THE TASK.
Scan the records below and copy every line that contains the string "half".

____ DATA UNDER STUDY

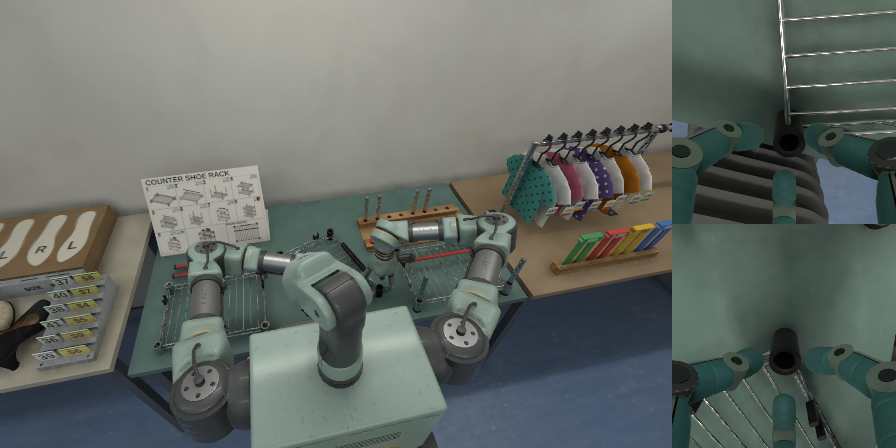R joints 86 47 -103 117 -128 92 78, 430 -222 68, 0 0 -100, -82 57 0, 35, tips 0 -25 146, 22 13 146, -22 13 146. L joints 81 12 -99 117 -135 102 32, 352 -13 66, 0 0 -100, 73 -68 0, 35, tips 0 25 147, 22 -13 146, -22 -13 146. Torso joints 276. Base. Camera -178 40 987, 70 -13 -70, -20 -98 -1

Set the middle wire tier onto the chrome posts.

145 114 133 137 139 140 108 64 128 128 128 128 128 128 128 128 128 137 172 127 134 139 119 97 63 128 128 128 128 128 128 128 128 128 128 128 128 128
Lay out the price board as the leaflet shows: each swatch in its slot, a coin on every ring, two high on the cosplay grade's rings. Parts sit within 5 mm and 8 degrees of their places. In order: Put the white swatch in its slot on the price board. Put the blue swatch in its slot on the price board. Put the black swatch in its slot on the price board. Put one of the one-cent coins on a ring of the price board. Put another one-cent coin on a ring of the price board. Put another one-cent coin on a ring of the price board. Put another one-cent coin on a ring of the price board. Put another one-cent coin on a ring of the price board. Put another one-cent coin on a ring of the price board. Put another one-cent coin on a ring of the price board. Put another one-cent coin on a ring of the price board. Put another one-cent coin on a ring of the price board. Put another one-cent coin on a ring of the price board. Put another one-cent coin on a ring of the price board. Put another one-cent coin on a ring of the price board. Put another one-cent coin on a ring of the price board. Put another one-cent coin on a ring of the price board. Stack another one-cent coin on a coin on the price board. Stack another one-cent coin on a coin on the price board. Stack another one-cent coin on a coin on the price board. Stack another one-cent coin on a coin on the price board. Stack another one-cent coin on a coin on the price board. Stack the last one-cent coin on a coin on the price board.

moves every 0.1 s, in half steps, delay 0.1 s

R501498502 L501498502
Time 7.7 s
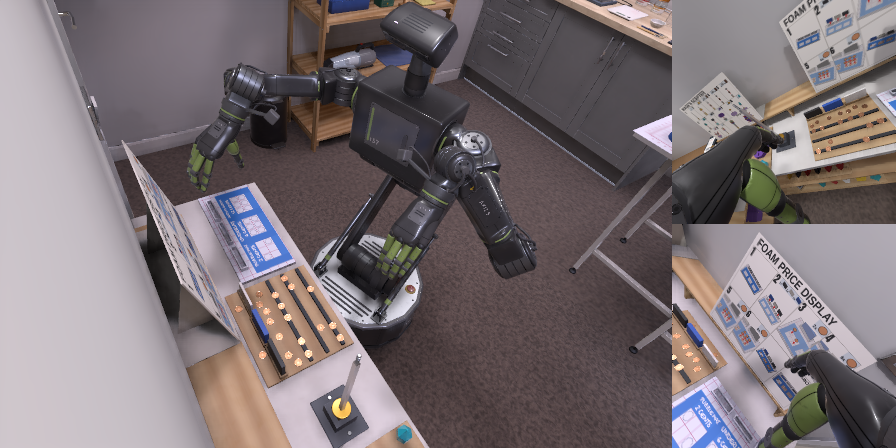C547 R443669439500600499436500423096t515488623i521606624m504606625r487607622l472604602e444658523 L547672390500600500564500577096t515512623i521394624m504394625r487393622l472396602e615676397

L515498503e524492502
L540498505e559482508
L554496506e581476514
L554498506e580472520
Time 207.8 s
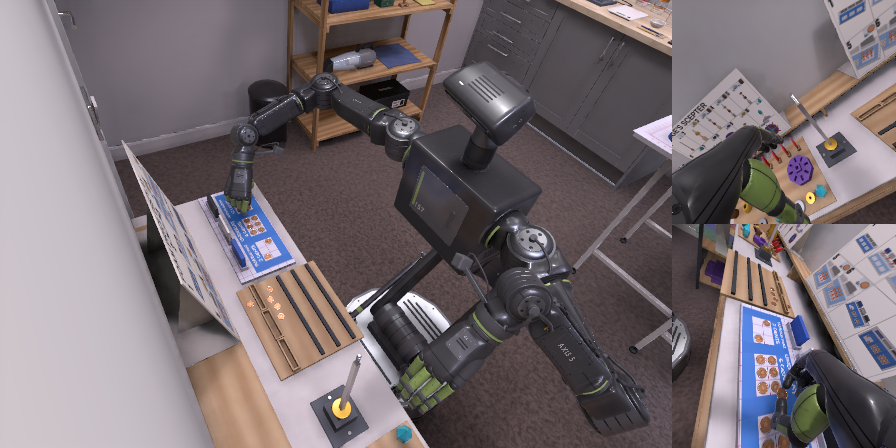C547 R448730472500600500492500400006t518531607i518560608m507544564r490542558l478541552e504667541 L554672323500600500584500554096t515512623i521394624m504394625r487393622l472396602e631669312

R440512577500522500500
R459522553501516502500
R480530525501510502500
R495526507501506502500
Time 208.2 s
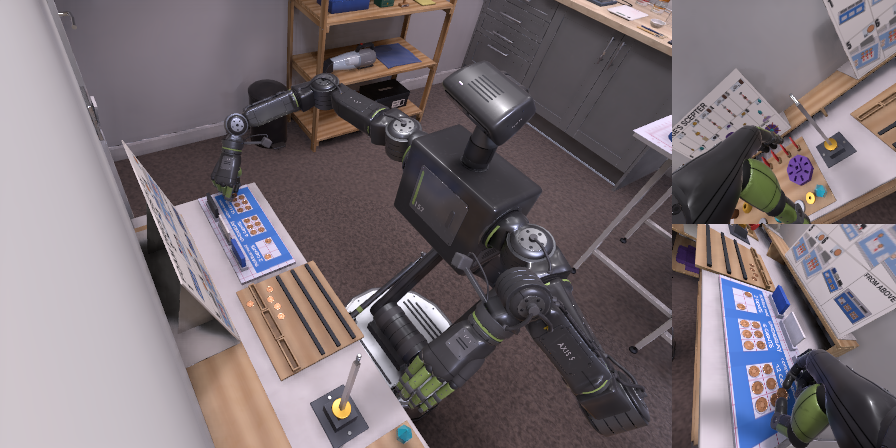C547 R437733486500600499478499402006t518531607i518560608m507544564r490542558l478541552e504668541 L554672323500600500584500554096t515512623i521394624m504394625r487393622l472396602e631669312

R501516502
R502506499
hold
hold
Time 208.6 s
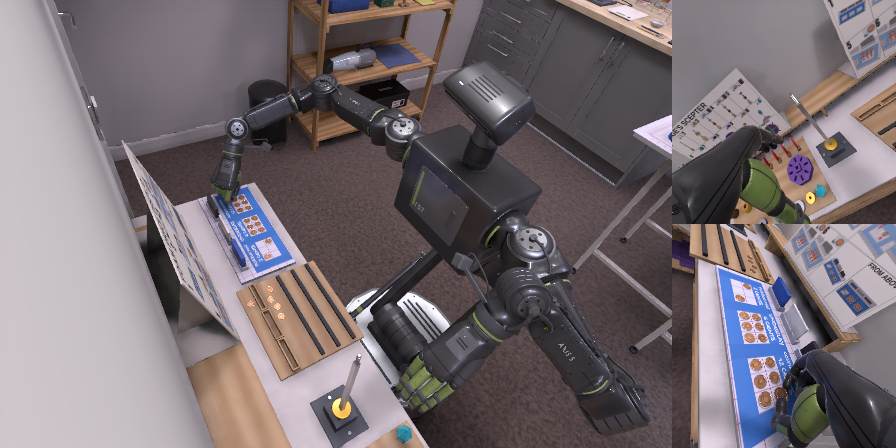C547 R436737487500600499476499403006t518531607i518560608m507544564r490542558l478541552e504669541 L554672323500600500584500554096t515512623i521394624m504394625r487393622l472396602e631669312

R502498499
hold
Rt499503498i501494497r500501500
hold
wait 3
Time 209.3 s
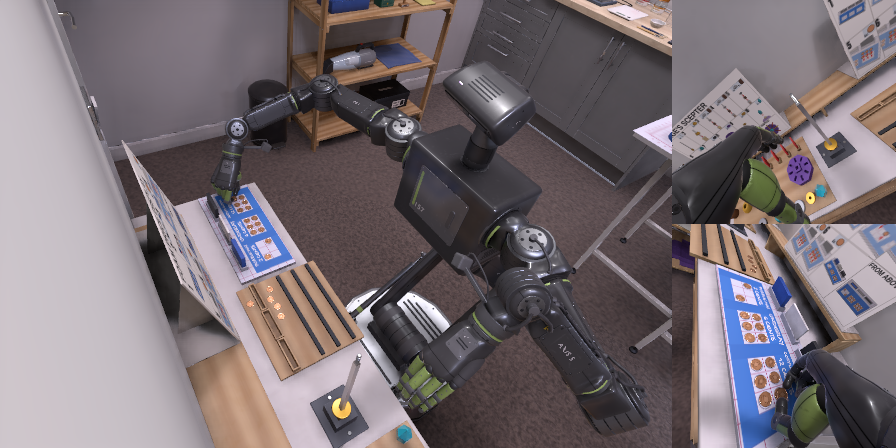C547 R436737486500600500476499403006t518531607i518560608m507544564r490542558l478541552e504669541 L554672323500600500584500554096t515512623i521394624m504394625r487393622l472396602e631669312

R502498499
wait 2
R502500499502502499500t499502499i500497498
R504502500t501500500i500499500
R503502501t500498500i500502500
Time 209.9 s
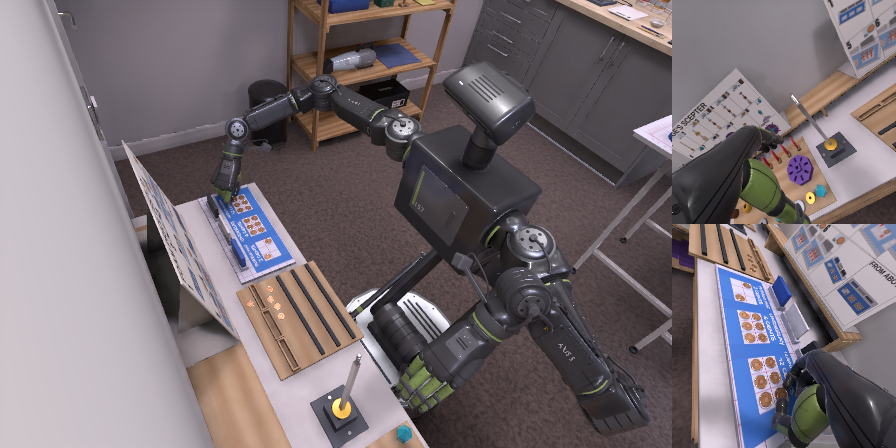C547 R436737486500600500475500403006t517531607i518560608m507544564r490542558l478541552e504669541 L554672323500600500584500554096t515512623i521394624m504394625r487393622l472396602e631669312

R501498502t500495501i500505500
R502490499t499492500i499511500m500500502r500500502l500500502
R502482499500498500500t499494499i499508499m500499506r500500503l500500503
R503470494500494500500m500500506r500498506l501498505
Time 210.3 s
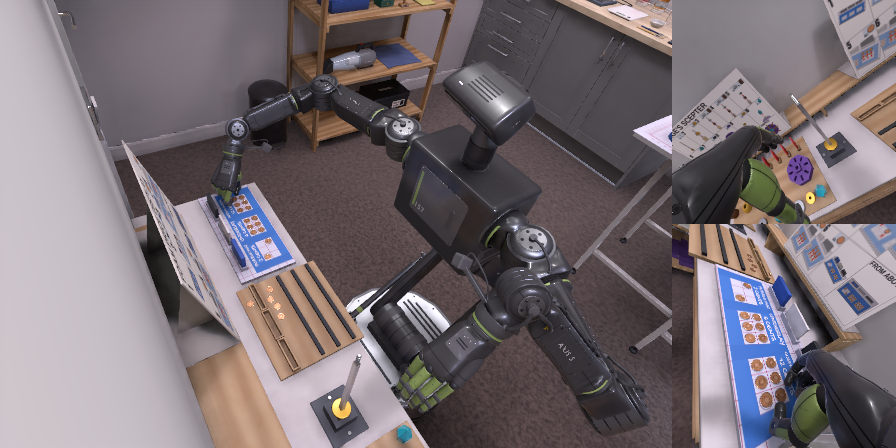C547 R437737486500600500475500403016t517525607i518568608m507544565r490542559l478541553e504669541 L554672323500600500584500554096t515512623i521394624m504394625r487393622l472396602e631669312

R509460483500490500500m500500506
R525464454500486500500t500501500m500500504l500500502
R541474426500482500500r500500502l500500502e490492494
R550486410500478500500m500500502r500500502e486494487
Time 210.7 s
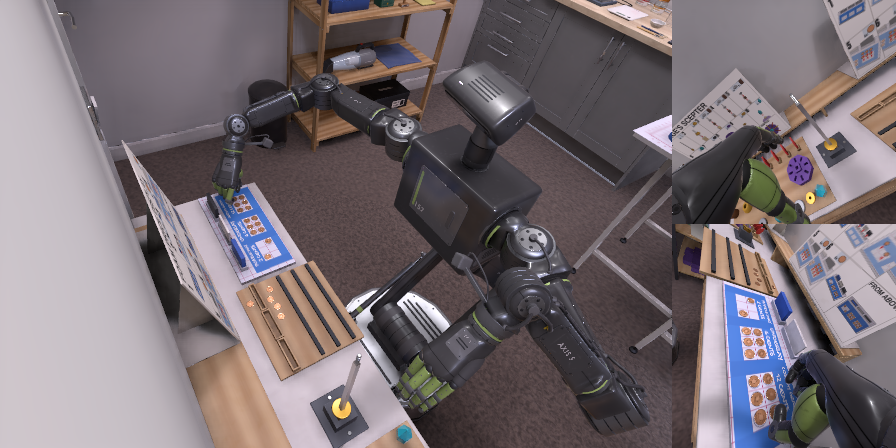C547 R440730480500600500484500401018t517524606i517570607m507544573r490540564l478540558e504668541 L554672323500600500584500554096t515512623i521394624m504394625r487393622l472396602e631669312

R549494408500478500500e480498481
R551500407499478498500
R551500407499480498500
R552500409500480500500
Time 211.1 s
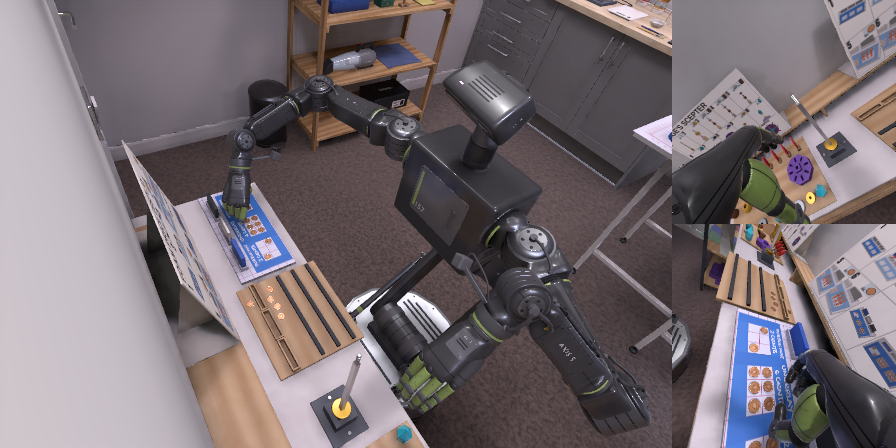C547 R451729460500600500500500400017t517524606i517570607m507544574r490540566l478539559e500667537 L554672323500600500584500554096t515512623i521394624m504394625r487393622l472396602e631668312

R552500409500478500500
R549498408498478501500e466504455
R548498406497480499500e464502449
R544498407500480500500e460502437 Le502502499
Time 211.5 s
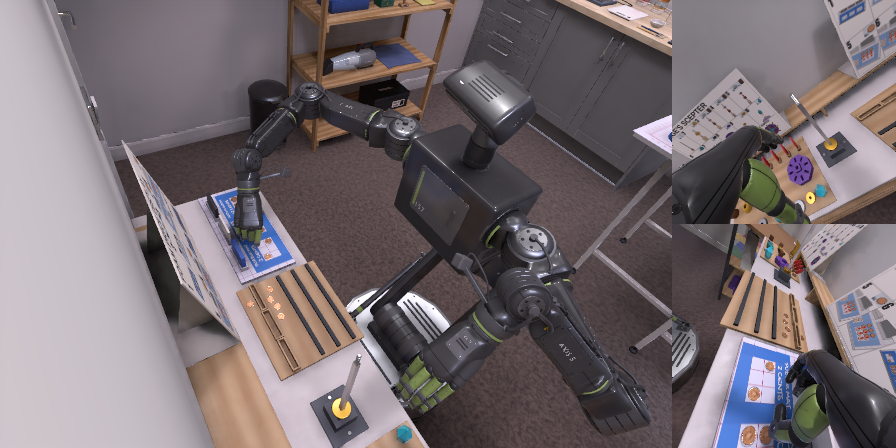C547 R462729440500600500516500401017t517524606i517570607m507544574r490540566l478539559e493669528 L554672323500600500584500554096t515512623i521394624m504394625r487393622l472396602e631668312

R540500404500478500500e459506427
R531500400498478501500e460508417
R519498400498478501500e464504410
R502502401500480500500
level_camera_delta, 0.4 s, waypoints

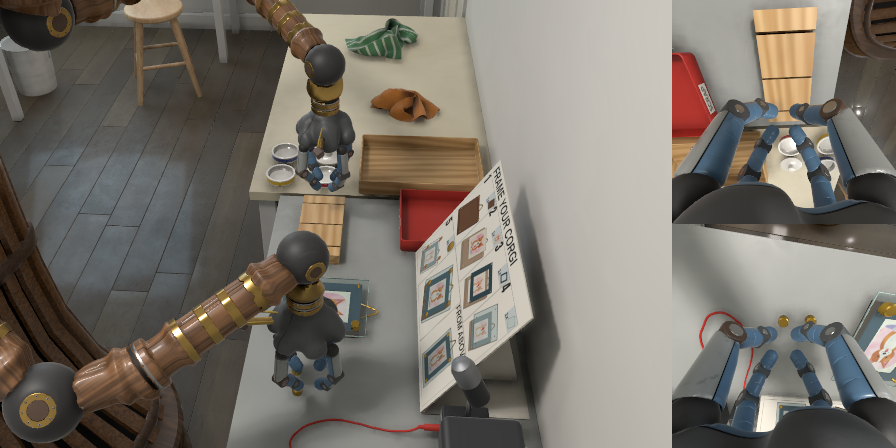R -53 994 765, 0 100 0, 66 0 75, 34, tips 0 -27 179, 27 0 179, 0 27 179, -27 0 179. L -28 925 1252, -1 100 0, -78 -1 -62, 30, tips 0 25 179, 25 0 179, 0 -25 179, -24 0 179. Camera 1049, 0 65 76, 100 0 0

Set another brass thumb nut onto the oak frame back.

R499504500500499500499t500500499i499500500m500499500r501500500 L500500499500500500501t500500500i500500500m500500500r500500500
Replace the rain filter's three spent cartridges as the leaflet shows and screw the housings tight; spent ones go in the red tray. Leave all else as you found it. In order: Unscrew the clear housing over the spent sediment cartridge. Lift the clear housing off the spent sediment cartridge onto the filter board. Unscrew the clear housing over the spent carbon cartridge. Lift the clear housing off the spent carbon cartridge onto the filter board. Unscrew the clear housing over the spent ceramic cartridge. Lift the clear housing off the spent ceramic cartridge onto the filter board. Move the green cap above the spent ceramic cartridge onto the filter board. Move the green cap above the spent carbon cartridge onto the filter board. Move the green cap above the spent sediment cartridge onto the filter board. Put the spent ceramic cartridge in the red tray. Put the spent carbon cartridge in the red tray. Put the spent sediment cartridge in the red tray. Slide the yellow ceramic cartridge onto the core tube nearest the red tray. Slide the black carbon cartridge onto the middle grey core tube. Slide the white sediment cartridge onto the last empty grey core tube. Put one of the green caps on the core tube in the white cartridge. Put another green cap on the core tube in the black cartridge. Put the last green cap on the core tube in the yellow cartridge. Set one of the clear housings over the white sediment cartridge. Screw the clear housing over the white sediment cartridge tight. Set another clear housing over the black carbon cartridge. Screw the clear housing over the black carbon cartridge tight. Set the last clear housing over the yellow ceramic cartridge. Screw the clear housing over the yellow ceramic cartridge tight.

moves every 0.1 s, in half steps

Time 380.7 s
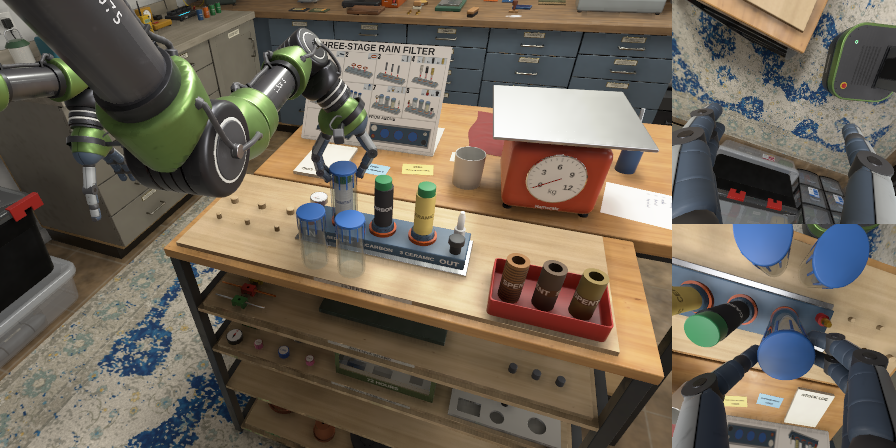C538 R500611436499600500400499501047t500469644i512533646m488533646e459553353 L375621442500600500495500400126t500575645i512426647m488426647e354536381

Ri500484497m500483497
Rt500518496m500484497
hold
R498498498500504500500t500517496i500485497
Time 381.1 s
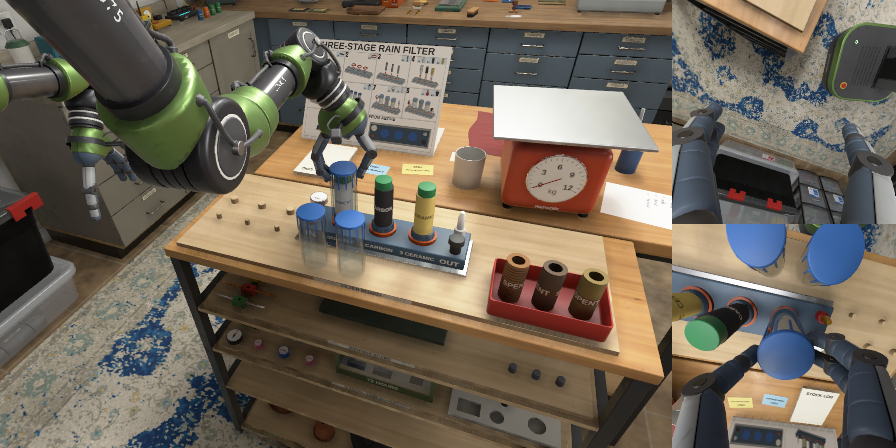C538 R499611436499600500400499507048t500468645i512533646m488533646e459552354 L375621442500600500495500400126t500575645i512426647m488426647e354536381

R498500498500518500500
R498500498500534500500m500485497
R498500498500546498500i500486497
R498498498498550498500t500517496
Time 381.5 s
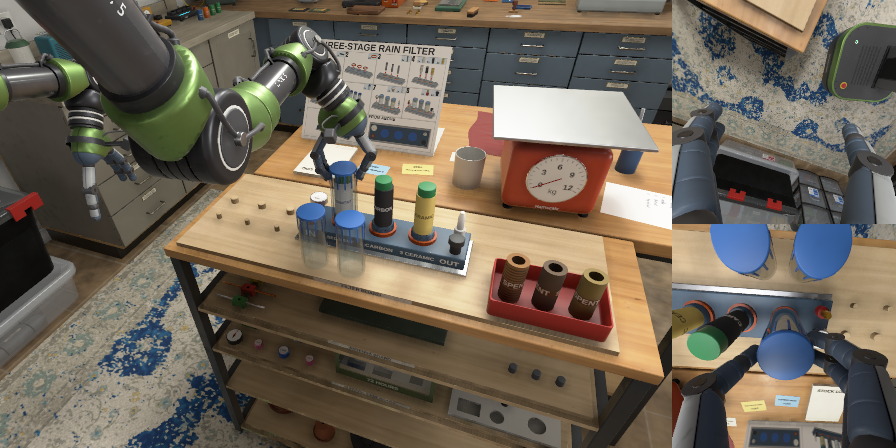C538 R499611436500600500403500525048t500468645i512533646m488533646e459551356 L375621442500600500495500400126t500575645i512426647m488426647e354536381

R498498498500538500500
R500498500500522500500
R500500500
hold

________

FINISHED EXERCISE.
moves every 0.1 s, in half steps, delay 0.1 s
moves every 0.1 s, in half steps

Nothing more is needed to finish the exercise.